Тяжесть короны
Шрифт:
Да, нужно было отдать должное Дор-Марвэну. Шахты, угодья, деньги… И, разумеется, мое влияние на дела Муожа, разворот политики и торговли в сторону Шаролеза… Да, продали меня бастарду недешево. Не собиралась комментировать, но брат догадывался, что этот разговор мне нравиться не может. Поэтому добавил:
— Я еще раз говорю. Пожалуйста, пойми, я совершенно серьезен. Если Волар тебе не понравится, скажи мне об этом. И свадьбы не будет.
Подалась к брату, сидевшему рядом, поцеловала в щеку и, заглянув в глаза, сказала лишь одно слово:
— Спасибо.
Не сказала, что его обещания благородны, но напрасны, потому что
Брат улыбнулся одними губами. Я видела, что идея моего брака с Воларом Брэму не нравится. Но он поставил интересы государственные выше личной, зародившейся после письма князя неприязни.
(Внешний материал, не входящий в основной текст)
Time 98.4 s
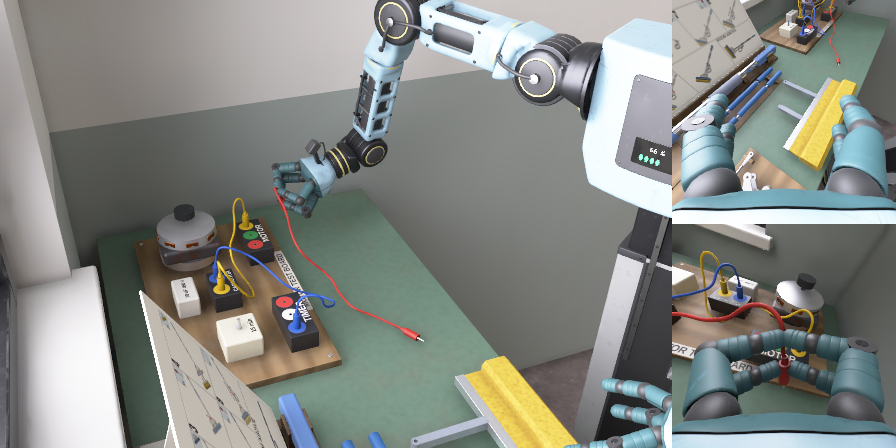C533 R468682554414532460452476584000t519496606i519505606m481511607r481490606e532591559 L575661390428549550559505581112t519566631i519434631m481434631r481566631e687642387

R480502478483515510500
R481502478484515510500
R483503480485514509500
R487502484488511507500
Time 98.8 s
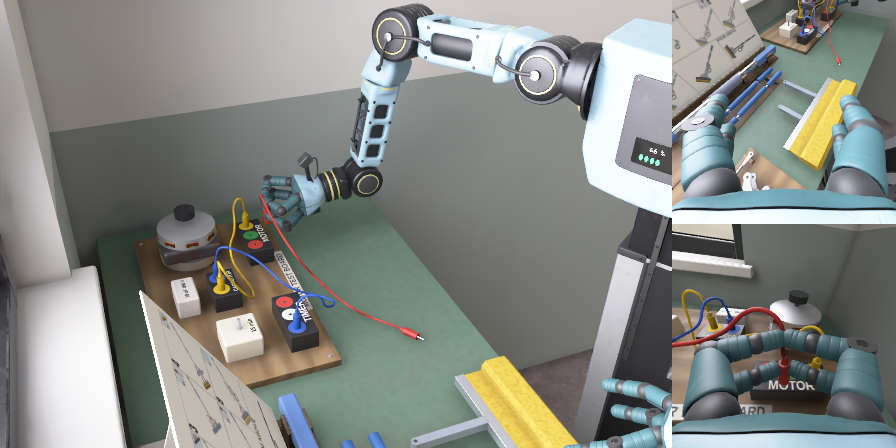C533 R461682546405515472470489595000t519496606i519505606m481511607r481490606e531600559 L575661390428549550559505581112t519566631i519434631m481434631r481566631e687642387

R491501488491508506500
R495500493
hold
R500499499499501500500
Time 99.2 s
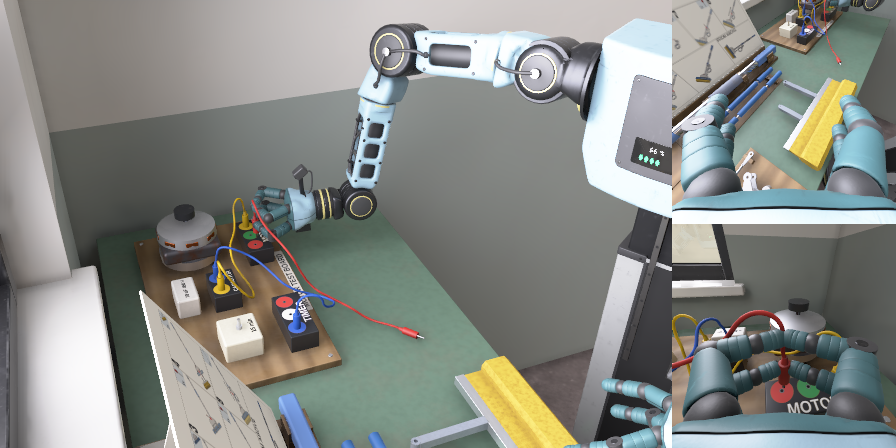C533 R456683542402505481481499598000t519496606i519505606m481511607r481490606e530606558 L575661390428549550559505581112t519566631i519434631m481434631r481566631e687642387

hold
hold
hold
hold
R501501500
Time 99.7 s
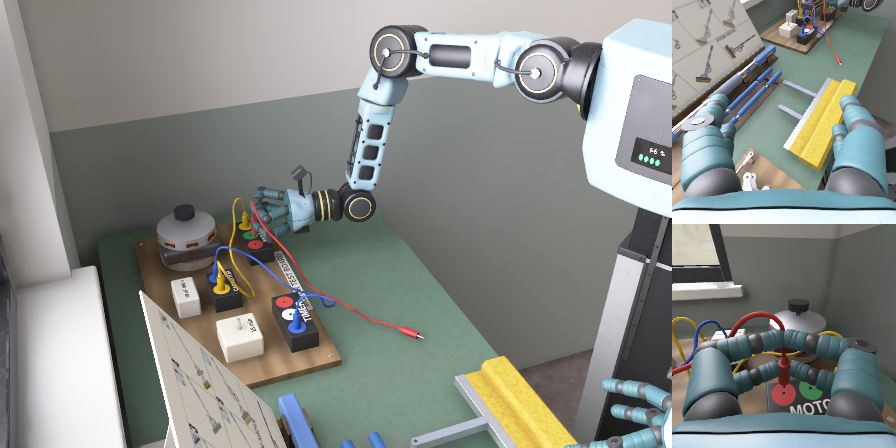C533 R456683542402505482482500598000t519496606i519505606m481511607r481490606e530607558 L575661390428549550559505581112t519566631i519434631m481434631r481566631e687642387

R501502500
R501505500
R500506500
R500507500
Брэм был уверен, что в этом вопросе я свободна в действиях и словах. Потому и позволил мне решать.
— Я буду признателен, если ты займешься подготовкой к празднику. Сама понимаешь, у меня сейчас много других хлопот.
К приему будущего мужа, что бы я о нем ни думала, следовало подготовиться тщательно. В таких случаях обязательно нужно было украшать зал так, чтобы в отделке и букетах мелькали любимые цвета жениха. Не стоило забывать и об угощении. Для меня это означало визит к послу Муожа. Граф Кивро был очень тронут моим интересом и с радостью рассказал все, что знал о привычках и предпочтениях князя.
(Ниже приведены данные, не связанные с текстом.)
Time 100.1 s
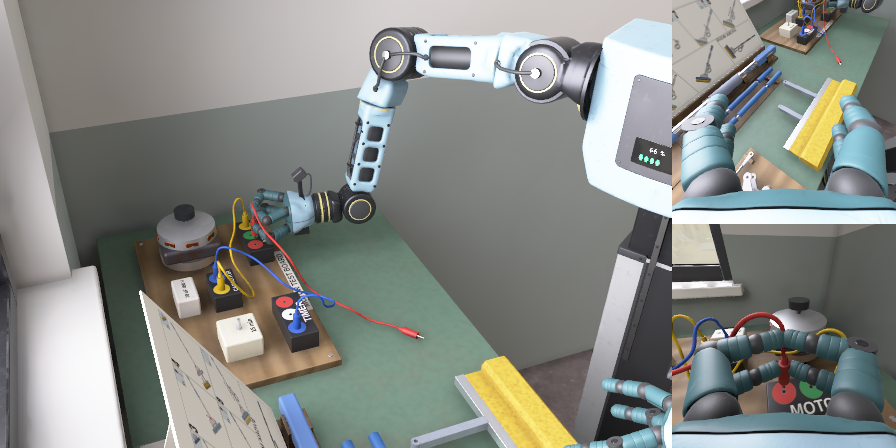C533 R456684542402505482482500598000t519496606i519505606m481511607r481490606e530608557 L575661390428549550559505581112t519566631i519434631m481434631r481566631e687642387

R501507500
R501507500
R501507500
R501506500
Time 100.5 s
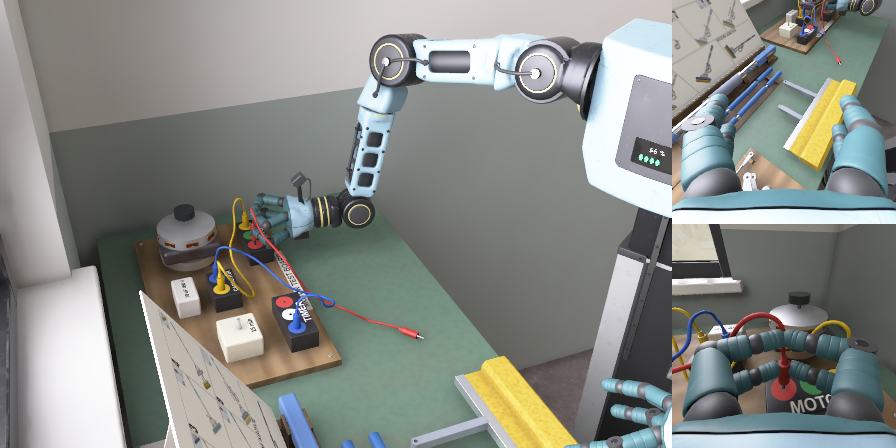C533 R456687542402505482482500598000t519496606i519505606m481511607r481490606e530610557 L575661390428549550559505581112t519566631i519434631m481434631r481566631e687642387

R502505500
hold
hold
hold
Сама мысль о том, что моим мужем станет бастард, бесила. Осознание моей совершенной бесправности и беспомощности злило до белого каления. А необходимость заботиться о том, чтобы недостойному было приятно, превращала мою и без того непростую жизнь в ежеминутную пытку. Радости не добавляла и жившая в глубине сознания мысль о том, что Волар просто не заметит усилий. Он их из-за недостаточного воспитания не увидит и, следовательно, не оценит.
Думаю, если бы ни присутствие баронессы Лирон, большой любительницы задавать вопросы, я бы задержалась у муожского посла неприлично короткое время. И, слушая щебет женщины и пространные подробные ответы графа, радовалась тому, что догадалась пригласить с собой баронессу. Думаю, в итоге у посла сложилось исключительно приятное впечатление о будущей княгине, искренне волнующейся о благе князя.
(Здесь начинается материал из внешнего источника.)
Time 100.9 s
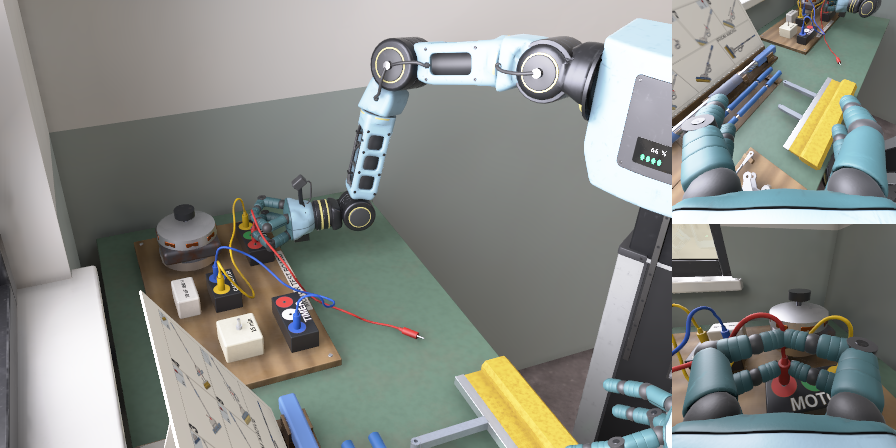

После визита к графу баронесса постаралась помочь мне развеяться, забыть о делах государства. Средство для этого она выбрала действенное, — отвезла меня в приют. За время моего отсутствия он преобразился. Здание было то же. Но отремонтированное и украшенное казалось больше и светлей. Занятия, по словам баронессы Лирон, уже закончились, поэтому я не удивилась, увидев во дворе приюта множество играющих под присмотром четырех монахинь детей.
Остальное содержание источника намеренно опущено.